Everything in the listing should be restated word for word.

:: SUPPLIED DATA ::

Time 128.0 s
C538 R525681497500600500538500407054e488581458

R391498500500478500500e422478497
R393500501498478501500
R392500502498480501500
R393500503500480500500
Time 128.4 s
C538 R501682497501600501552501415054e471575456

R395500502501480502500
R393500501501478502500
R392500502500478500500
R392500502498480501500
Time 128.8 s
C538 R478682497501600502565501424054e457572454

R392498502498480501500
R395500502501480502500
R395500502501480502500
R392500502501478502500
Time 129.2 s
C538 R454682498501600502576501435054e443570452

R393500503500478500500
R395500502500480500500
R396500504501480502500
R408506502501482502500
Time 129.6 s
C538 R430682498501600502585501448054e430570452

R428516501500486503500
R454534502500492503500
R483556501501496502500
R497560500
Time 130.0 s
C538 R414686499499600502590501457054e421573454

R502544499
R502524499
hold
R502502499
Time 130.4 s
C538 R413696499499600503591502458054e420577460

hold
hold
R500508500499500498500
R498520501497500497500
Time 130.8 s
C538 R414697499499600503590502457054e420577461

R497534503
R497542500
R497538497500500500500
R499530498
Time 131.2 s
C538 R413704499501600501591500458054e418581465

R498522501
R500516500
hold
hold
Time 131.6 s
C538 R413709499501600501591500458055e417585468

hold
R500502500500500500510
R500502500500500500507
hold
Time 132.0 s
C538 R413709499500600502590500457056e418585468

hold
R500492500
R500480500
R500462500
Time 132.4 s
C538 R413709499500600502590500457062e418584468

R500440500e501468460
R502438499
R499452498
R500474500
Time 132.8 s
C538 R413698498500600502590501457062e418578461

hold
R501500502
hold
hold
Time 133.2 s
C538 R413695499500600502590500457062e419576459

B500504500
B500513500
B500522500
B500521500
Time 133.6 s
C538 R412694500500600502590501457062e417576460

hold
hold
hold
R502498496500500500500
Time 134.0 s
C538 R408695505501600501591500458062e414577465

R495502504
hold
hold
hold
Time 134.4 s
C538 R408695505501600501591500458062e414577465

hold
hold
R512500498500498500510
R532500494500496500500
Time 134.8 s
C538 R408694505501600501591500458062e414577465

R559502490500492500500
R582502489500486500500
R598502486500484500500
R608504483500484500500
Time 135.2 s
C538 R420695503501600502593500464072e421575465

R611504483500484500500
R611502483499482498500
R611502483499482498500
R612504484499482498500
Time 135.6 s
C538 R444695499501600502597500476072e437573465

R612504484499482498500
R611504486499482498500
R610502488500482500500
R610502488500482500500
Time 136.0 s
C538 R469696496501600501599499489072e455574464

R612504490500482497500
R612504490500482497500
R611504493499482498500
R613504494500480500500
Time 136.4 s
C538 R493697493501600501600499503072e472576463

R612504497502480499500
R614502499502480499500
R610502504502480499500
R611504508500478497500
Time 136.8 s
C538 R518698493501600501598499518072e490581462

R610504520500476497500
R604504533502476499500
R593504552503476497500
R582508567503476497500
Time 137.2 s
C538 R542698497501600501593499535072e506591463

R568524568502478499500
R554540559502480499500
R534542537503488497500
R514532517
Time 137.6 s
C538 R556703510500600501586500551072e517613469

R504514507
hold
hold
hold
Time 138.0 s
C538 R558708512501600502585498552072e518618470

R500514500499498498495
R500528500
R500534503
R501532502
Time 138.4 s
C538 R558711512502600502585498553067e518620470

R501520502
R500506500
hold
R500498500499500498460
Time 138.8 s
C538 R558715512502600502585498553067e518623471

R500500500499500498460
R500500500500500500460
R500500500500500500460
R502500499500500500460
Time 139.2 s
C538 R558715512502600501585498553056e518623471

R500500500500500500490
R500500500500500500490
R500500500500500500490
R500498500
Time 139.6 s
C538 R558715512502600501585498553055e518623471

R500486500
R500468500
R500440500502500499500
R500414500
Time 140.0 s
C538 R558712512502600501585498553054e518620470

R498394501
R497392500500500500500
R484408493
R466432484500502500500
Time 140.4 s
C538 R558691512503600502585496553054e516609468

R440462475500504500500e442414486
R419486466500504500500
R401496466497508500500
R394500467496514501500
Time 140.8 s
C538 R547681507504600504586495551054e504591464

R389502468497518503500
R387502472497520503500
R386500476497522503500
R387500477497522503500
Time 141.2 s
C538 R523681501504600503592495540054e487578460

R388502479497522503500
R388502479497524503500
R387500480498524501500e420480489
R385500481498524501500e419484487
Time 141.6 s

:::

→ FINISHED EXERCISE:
Time 128.0 s
C538 R525681497500600500538500407054e488581458

R391498500500478500500e422478497
R393500501498478501500
R392500502498480501500
R393500503500480500500
Time 128.4 s
C538 R501682497501600501552501415054e471575456

R395500502501480502500
R393500501501478502500
R392500502500478500500
R392500502498480501500
Time 128.8 s
C538 R478682497501600502565501424054e457572454

R392498502498480501500
R395500502501480502500
R395500502501480502500
R392500502501478502500
Time 129.2 s
C538 R454682498501600502576501435054e443570452

R393500503500478500500
R395500502500480500500
R396500504501480502500
R408506502501482502500
Time 129.6 s
C538 R430682498501600502585501448054e430570452

R428516501500486503500
R454534502500492503500
R483556501501496502500
R497560500
Time 130.0 s
C538 R414686499499600502590501457054e421573454

R502544499
R502524499
hold
R502502499
Time 130.4 s
C538 R413696499499600503591502458054e420577460

hold
hold
R500508500499500498500
R498520501497500497500
Time 130.8 s
C538 R414697499499600503590502457054e420577461

R497534503
R497542500
R497538497500500500500
R499530498
Time 131.2 s
C538 R413704499501600501591500458054e418581465

R498522501
R500516500
hold
hold
Time 131.6 s
C538 R413709499501600501591500458055e417585468

hold
R500502500500500500510
R500502500500500500507
hold
Time 132.0 s
C538 R413709499500600502590500457056e418585468

hold
R500492500
R500480500
R500462500
Time 132.4 s
C538 R413709499500600502590500457062e418584468

R500440500e501468460
R502438499
R499452498
R500474500
Time 132.8 s
C538 R413698498500600502590501457062e418578461

hold
R501500502
hold
hold
Time 133.2 s
C538 R413695499500600502590500457062e419576459

B500504500
B500513500
B500522500
B500521500
Time 133.6 s
C538 R412694500500600502590501457062e417576460

hold
hold
hold
R502498496500500500500
Time 134.0 s
C538 R408695505501600501591500458062e414577465

R495502504
hold
hold
hold
Time 134.4 s
C538 R408695505501600501591500458062e414577465

hold
hold
R512500498500498500510
R532500494500496500500
Time 134.8 s
C538 R408694505501600501591500458062e414577465

R559502490500492500500
R582502489500486500500
R598502486500484500500
R608504483500484500500
Time 135.2 s
C538 R420695503501600502593500464072e421575465

R611504483500484500500
R611502483499482498500
R611502483499482498500
R612504484499482498500
Time 135.6 s
C538 R444695499501600502597500476072e437573465

R612504484499482498500
R611504486499482498500
R610502488500482500500
R610502488500482500500
Time 136.0 s
C538 R469696496501600501599499489072e455574464

R612504490500482497500
R612504490500482497500
R611504493499482498500
R613504494500480500500
Time 136.4 s
C538 R493697493501600501600499503072e472576463

R612504497502480499500
R614502499502480499500
R610502504502480499500
R611504508500478497500
Time 136.8 s
C538 R518698493501600501598499518072e490581462

R610504520500476497500
R604504533502476499500
R593504552503476497500
R582508567503476497500
Time 137.2 s
C538 R542698497501600501593499535072e506591463

R568524568502478499500
R554540559502480499500
R534542537503488497500
R514532517
Time 137.6 s
C538 R556703510500600501586500551072e517613469

R504514507
hold
hold
hold
Time 138.0 s
C538 R558708512501600502585498552072e518618470

R500514500499498498495
R500528500
R500534503
R501532502
Time 138.4 s
C538 R558711512502600502585498553067e518620470

R501520502
R500506500
hold
R500498500499500498460
Time 138.8 s
C538 R558715512502600502585498553067e518623471

R500500500499500498460
R500500500500500500460
R500500500500500500460
R502500499500500500460
Time 139.2 s
C538 R558715512502600501585498553056e518623471

R500500500500500500490
R500500500500500500490
R500500500500500500490
R500498500
Time 139.6 s
C538 R558715512502600501585498553055e518623471

R500486500
R500468500
R500440500502500499500
R500414500
Time 140.0 s
C538 R558712512502600501585498553054e518620470

R498394501
R497392500500500500500
R484408493
R466432484500502500500
Time 140.4 s
C538 R558691512503600502585496553054e516609468

R440462475500504500500e442414486
R419486466500504500500
R401496466497508500500
R394500467496514501500
Time 140.8 s
C538 R547681507504600504586495551054e504591464

R389502468497518503500
R387502472497520503500
R386500476497522503500
R387500477497522503500
Time 141.2 s
C538 R523681501504600503592495540054e487578460

R388502479497522503500
R388502479497524503500
R387500480498524501500e420480489
R385500481498524501500e419484487
Time 141.6 s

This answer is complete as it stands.